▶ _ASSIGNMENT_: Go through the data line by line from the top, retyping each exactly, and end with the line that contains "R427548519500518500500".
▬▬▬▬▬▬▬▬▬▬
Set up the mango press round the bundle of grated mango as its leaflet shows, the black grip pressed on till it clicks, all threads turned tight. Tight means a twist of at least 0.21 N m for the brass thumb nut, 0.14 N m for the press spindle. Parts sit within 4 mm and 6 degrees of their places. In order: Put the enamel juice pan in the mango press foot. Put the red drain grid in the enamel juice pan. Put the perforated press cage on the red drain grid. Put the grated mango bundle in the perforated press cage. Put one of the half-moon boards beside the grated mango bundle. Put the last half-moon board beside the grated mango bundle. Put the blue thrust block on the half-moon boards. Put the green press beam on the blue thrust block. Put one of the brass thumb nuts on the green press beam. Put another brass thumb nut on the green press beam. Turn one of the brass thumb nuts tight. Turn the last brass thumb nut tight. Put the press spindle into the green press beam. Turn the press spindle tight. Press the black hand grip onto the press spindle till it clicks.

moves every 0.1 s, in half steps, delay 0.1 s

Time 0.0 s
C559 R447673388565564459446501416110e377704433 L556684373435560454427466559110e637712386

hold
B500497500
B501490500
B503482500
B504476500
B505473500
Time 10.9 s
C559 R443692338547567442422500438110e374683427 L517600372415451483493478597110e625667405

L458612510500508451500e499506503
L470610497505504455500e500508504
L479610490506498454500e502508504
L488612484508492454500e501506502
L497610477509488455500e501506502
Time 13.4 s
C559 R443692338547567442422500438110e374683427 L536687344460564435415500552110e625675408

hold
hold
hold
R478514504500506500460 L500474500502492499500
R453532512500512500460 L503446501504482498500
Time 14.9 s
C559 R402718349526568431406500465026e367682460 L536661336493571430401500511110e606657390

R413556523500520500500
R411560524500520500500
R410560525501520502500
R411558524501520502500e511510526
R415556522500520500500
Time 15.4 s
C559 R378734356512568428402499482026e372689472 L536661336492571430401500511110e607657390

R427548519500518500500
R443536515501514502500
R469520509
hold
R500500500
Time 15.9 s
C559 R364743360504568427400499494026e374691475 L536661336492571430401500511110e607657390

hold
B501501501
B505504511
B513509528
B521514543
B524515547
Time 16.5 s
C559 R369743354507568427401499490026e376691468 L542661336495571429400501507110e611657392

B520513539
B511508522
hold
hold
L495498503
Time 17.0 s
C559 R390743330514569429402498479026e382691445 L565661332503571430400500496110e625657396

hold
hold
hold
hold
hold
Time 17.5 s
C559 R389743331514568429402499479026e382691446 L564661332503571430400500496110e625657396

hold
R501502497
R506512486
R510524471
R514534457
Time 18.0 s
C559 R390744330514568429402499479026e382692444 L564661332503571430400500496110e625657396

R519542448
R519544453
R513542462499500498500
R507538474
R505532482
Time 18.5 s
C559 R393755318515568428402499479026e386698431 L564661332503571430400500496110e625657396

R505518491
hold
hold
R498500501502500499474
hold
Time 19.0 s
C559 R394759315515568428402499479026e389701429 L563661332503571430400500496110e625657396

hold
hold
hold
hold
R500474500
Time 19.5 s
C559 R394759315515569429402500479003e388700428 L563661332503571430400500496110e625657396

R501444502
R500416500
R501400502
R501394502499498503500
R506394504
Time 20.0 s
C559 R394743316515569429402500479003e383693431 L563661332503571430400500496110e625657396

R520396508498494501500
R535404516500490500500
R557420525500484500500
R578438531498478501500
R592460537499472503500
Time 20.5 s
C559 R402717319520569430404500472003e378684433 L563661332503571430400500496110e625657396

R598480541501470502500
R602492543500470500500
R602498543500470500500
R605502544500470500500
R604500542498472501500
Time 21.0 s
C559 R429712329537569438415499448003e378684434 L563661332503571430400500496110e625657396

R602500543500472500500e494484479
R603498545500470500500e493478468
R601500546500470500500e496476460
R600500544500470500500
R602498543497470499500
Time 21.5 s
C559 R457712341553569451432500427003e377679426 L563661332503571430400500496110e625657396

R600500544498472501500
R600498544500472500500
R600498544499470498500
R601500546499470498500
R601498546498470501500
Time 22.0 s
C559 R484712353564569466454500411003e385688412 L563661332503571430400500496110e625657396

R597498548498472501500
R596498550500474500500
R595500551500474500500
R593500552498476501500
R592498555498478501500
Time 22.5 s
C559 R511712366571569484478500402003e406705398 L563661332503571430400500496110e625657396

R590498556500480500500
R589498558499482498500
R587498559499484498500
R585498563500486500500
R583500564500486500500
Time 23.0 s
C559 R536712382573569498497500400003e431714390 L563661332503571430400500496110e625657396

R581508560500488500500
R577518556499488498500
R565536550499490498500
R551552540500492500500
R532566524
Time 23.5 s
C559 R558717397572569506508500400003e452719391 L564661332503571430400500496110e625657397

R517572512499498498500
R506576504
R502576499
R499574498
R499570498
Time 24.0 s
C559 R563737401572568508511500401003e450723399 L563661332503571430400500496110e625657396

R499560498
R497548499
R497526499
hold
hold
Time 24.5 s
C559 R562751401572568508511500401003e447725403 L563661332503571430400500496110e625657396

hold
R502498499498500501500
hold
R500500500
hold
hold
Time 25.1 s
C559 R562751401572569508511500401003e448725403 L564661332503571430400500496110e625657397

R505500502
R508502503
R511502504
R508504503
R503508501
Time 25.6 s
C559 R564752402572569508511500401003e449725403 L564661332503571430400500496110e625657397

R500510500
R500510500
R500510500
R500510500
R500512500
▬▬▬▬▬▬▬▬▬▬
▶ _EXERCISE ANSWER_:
Set up the mango press round the bundle of grated mango as its leaflet shows, the black grip pressed on till it clicks, all threads turned tight. Tight means a twist of at least 0.21 N m for the brass thumb nut, 0.14 N m for the press spindle. Parts sit within 4 mm and 6 degrees of their places. In order: Put the enamel juice pan in the mango press foot. Put the red drain grid in the enamel juice pan. Put the perforated press cage on the red drain grid. Put the grated mango bundle in the perforated press cage. Put one of the half-moon boards beside the grated mango bundle. Put the last half-moon board beside the grated mango bundle. Put the blue thrust block on the half-moon boards. Put the green press beam on the blue thrust block. Put one of the brass thumb nuts on the green press beam. Put another brass thumb nut on the green press beam. Turn one of the brass thumb nuts tight. Turn the last brass thumb nut tight. Put the press spindle into the green press beam. Turn the press spindle tight. Press the black hand grip onto the press spindle till it clicks.

moves every 0.1 s, in half steps, delay 0.1 s

Time 0.0 s
C559 R447673388565564459446501416110e377704433 L556684373435560454427466559110e637712386

hold
B500497500
B501490500
B503482500
B504476500
B505473500
Time 10.9 s
C559 R443692338547567442422500438110e374683427 L517600372415451483493478597110e625667405

L458612510500508451500e499506503
L470610497505504455500e500508504
L479610490506498454500e502508504
L488612484508492454500e501506502
L497610477509488455500e501506502
Time 13.4 s
C559 R443692338547567442422500438110e374683427 L536687344460564435415500552110e625675408

hold
hold
hold
R478514504500506500460 L500474500502492499500
R453532512500512500460 L503446501504482498500
Time 14.9 s
C559 R402718349526568431406500465026e367682460 L536661336493571430401500511110e606657390

R413556523500520500500
R411560524500520500500
R410560525501520502500
R411558524501520502500e511510526
R415556522500520500500
Time 15.4 s
C559 R378734356512568428402499482026e372689472 L536661336492571430401500511110e607657390

R427548519500518500500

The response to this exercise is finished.